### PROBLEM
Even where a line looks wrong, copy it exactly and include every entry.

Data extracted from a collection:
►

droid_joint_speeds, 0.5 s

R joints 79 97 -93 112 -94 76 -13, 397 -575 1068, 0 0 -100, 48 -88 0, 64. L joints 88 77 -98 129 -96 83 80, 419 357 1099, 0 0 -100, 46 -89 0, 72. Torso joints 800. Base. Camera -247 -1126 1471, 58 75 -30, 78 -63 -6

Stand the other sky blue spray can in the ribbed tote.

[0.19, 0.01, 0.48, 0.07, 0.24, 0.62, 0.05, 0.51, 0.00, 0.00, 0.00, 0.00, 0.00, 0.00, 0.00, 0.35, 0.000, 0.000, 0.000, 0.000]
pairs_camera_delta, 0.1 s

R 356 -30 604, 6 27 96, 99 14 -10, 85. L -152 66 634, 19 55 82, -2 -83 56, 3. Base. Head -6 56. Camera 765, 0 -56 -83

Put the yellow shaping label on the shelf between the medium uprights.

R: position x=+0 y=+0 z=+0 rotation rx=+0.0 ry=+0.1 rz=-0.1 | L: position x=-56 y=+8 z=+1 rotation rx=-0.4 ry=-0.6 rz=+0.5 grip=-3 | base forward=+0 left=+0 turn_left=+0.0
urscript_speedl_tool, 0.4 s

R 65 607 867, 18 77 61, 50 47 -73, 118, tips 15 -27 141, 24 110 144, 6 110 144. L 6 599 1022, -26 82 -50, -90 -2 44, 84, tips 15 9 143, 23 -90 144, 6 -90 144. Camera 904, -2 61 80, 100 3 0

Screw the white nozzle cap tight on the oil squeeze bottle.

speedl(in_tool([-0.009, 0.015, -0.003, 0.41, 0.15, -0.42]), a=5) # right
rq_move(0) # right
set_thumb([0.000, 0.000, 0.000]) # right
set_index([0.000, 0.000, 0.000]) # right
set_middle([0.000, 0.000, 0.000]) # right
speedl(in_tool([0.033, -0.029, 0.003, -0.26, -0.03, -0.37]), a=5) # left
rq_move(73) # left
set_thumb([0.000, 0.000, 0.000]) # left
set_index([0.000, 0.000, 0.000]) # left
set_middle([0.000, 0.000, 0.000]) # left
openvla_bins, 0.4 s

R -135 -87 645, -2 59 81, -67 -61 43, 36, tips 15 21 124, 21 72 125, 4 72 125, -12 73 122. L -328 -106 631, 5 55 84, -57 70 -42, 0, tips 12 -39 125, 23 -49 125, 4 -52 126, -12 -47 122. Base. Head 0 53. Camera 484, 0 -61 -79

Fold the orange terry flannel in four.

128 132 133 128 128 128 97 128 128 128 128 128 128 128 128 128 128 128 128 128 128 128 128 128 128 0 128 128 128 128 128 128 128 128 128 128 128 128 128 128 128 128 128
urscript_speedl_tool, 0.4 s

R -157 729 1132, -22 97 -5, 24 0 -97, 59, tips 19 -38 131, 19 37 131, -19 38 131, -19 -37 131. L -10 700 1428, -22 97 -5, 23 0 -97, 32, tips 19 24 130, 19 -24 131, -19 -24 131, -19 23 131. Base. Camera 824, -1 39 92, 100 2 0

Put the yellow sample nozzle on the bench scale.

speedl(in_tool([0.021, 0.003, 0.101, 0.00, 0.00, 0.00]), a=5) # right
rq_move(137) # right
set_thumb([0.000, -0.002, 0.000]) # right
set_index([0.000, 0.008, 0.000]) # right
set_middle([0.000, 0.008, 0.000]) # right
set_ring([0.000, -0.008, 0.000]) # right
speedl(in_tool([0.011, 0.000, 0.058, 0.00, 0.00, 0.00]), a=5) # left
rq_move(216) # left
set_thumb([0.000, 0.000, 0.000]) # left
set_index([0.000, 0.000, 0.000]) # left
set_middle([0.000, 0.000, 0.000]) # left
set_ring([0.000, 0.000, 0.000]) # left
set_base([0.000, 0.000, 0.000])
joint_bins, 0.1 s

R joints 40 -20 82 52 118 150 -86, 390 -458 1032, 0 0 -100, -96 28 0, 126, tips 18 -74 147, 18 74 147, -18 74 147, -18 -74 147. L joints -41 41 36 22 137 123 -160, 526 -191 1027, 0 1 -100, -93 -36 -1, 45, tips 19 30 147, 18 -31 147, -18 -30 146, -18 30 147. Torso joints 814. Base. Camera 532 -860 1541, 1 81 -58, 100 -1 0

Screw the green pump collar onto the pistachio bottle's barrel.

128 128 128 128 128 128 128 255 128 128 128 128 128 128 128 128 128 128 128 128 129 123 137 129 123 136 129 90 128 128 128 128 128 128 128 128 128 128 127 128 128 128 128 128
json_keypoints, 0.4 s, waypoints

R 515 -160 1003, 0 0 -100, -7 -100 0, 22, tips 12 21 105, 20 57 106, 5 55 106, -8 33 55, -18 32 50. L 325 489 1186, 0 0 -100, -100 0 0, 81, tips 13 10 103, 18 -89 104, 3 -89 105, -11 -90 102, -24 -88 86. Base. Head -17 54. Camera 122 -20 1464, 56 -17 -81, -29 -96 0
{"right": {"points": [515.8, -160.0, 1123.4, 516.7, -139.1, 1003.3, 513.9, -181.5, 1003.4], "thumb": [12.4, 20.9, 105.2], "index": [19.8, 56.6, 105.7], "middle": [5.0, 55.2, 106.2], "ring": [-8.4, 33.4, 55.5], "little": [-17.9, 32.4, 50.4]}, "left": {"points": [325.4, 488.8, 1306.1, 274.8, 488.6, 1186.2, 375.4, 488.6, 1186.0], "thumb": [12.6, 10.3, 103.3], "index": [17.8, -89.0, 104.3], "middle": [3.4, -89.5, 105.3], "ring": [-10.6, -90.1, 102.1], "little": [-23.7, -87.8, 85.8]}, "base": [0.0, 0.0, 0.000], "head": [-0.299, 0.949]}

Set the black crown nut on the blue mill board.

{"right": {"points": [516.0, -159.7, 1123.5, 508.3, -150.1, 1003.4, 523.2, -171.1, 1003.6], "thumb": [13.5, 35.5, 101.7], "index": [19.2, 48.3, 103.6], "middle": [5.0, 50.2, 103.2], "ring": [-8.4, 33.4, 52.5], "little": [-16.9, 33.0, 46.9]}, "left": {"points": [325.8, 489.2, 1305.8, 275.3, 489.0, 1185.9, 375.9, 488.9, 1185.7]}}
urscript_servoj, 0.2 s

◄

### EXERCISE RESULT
droid_joint_speeds, 0.5 s

R joints 79 97 -93 112 -94 76 -13, 397 -575 1068, 0 0 -100, 48 -88 0, 64. L joints 88 77 -98 129 -96 83 80, 419 357 1099, 0 0 -100, 46 -89 0, 72. Torso joints 800. Base. Camera -247 -1126 1471, 58 75 -30, 78 -63 -6

Stand the other sky blue spray can in the ribbed tote.

[0.19, 0.01, 0.48, 0.07, 0.24, 0.62, 0.05, 0.51, 0.00, 0.00, 0.00, 0.00, 0.00, 0.00, 0.00, 0.35, 0.000, 0.000, 0.000, 0.000]
pairs_camera_delta, 0.1 s

R 356 -30 604, 6 27 96, 99 14 -10, 85. L -152 66 634, 19 55 82, -2 -83 56, 3. Base. Head -6 56. Camera 765, 0 -56 -83

Put the yellow shaping label on the shelf between the medium uprights.

R: position x=+0 y=+0 z=+0 rotation rx=+0.0 ry=+0.1 rz=-0.1 | L: position x=-56 y=+8 z=+1 rotation rx=-0.4 ry=-0.6 rz=+0.5 grip=-3 | base forward=+0 left=+0 turn_left=+0.0
urscript_speedl_tool, 0.4 s

R 65 607 867, 18 77 61, 50 47 -73, 118, tips 15 -27 141, 24 110 144, 6 110 144. L 6 599 1022, -26 82 -50, -90 -2 44, 84, tips 15 9 143, 23 -90 144, 6 -90 144. Camera 904, -2 61 80, 100 3 0

Screw the white nozzle cap tight on the oil squeeze bottle.

speedl(in_tool([-0.009, 0.015, -0.003, 0.41, 0.15, -0.42]), a=5) # right
rq_move(0) # right
set_thumb([0.000, 0.000, 0.000]) # right
set_index([0.000, 0.000, 0.000]) # right
set_middle([0.000, 0.000, 0.000]) # right
speedl(in_tool([0.033, -0.029, 0.003, -0.26, -0.03, -0.37]), a=5) # left
rq_move(73) # left
set_thumb([0.000, 0.000, 0.000]) # left
set_index([0.000, 0.000, 0.000]) # left
set_middle([0.000, 0.000, 0.000]) # left
openvla_bins, 0.4 s

R -135 -87 645, -2 59 81, -67 -61 43, 36, tips 15 21 124, 21 72 125, 4 72 125, -12 73 122. L -328 -106 631, 5 55 84, -57 70 -42, 0, tips 12 -39 125, 23 -49 125, 4 -52 126, -12 -47 122. Base. Head 0 53. Camera 484, 0 -61 -79

Fold the orange terry flannel in four.

128 132 133 128 128 128 97 128 128 128 128 128 128 128 128 128 128 128 128 128 128 128 128 128 128 0 128 128 128 128 128 128 128 128 128 128 128 128 128 128 128 128 128
urscript_speedl_tool, 0.4 s

R -157 729 1132, -22 97 -5, 24 0 -97, 59, tips 19 -38 131, 19 37 131, -19 38 131, -19 -37 131. L -10 700 1428, -22 97 -5, 23 0 -97, 32, tips 19 24 130, 19 -24 131, -19 -24 131, -19 23 131. Base. Camera 824, -1 39 92, 100 2 0

Put the yellow sample nozzle on the bench scale.

speedl(in_tool([0.021, 0.003, 0.101, 0.00, 0.00, 0.00]), a=5) # right
rq_move(137) # right
set_thumb([0.000, -0.002, 0.000]) # right
set_index([0.000, 0.008, 0.000]) # right
set_middle([0.000, 0.008, 0.000]) # right
set_ring([0.000, -0.008, 0.000]) # right
speedl(in_tool([0.011, 0.000, 0.058, 0.00, 0.00, 0.00]), a=5) # left
rq_move(216) # left
set_thumb([0.000, 0.000, 0.000]) # left
set_index([0.000, 0.000, 0.000]) # left
set_middle([0.000, 0.000, 0.000]) # left
set_ring([0.000, 0.000, 0.000]) # left
set_base([0.000, 0.000, 0.000])
joint_bins, 0.1 s

R joints 40 -20 82 52 118 150 -86, 390 -458 1032, 0 0 -100, -96 28 0, 126, tips 18 -74 147, 18 74 147, -18 74 147, -18 -74 147. L joints -41 41 36 22 137 123 -160, 526 -191 1027, 0 1 -100, -93 -36 -1, 45, tips 19 30 147, 18 -31 147, -18 -30 146, -18 30 147. Torso joints 814. Base. Camera 532 -860 1541, 1 81 -58, 100 -1 0

Screw the green pump collar onto the pistachio bottle's barrel.

128 128 128 128 128 128 128 255 128 128 128 128 128 128 128 128 128 128 128 128 129 123 137 129 123 136 129 90 128 128 128 128 128 128 128 128 128 128 127 128 128 128 128 128
json_keypoints, 0.4 s, waypoints

R 515 -160 1003, 0 0 -100, -7 -100 0, 22, tips 12 21 105, 20 57 106, 5 55 106, -8 33 55, -18 32 50. L 325 489 1186, 0 0 -100, -100 0 0, 81, tips 13 10 103, 18 -89 104, 3 -89 105, -11 -90 102, -24 -88 86. Base. Head -17 54. Camera 122 -20 1464, 56 -17 -81, -29 -96 0
{"right": {"points": [515.8, -160.0, 1123.4, 516.7, -139.1, 1003.3, 513.9, -181.5, 1003.4], "thumb": [12.4, 20.9, 105.2], "index": [19.8, 56.6, 105.7], "middle": [5.0, 55.2, 106.2], "ring": [-8.4, 33.4, 55.5], "little": [-17.9, 32.4, 50.4]}, "left": {"points": [325.4, 488.8, 1306.1, 274.8, 488.6, 1186.2, 375.4, 488.6, 1186.0], "thumb": [12.6, 10.3, 103.3], "index": [17.8, -89.0, 104.3], "middle": [3.4, -89.5, 105.3], "ring": [-10.6, -90.1, 102.1], "little": [-23.7, -87.8, 85.8]}, "base": [0.0, 0.0, 0.000], "head": [-0.299, 0.949]}

Set the black crown nut on the blue mill board.

{"right": {"points": [516.0, -159.7, 1123.5, 508.3, -150.1, 1003.4, 523.2, -171.1, 1003.6], "thumb": [13.5, 35.5, 101.7], "index": [19.2, 48.3, 103.6], "middle": [5.0, 50.2, 103.2], "ring": [-8.4, 33.4, 52.5], "little": [-16.9, 33.0, 46.9]}, "left": {"points": [325.8, 489.2, 1305.8, 275.3, 489.0, 1185.9, 375.9, 488.9, 1185.7]}}
urscript_servoj, 0.2 s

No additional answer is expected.